1 1/2 cups paleo baking flour (I used Bob's Red Mill)
1 tsp. baking powder
1/2 tsp. baking soda
1/4 tsp. salt
1 1/2 Tbsp. chia seeds
2 large eggs
1/2 cup kefir (could sub coconut milk)
Zest and juice of 1 large lemon
1/4 cup maple syrup
3 Tbsp. powdered Lakanto (or 1/4-1/3 cup coconut sugar)
1 tsp. vanilla extract

1. Preheat oven to 350ºF. Line 10 cups of a muffin tin with paper liners, or mist generously with coconut oil cooking spray.

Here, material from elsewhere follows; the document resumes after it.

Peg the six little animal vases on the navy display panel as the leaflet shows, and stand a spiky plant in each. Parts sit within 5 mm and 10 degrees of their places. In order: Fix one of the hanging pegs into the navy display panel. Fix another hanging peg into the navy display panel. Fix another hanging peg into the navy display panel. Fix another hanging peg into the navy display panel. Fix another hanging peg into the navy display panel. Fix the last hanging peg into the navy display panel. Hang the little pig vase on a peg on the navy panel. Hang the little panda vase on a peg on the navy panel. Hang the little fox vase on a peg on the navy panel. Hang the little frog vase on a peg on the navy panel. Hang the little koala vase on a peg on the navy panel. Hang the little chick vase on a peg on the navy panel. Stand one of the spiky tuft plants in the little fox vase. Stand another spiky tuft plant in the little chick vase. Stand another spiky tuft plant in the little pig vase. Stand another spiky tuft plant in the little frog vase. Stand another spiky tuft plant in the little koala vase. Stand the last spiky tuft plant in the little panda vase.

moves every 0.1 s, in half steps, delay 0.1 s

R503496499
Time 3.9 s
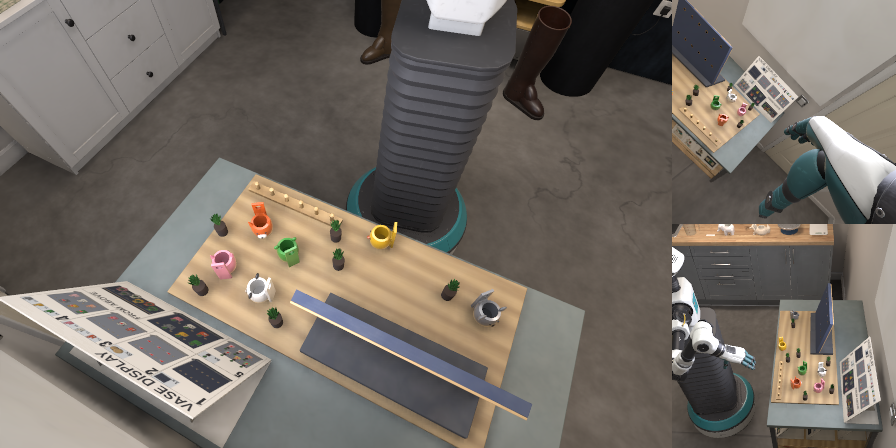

2. In a large bowl, stir together flour, baking powder, baking soda, salt and chia seeds. In a separate bowl, whisk together eggs, kefir, lemon zest and juice, maple syrup, Lakanto and vanilla. Pour egg mixture into flour mixture and fold together until well mixed.

3. Divide batter among 10 muffin cups. Bake for 20 to 30 minutes, until a toothpick inserted into a muffin comes out clean. Let cool in pan on a wire rack for 5 minutes, then turn muffins out onto rack to cool completely. Store leftover muffins covered in the fridge.

NOTE: These are not very sweet. If you like a really sweet muffin, up the maple or Lakanto, or make a quick glaze with coconut butter, maple syrup and lemon zest. Also, feel free to sub lemon extract for the vanilla if you have it.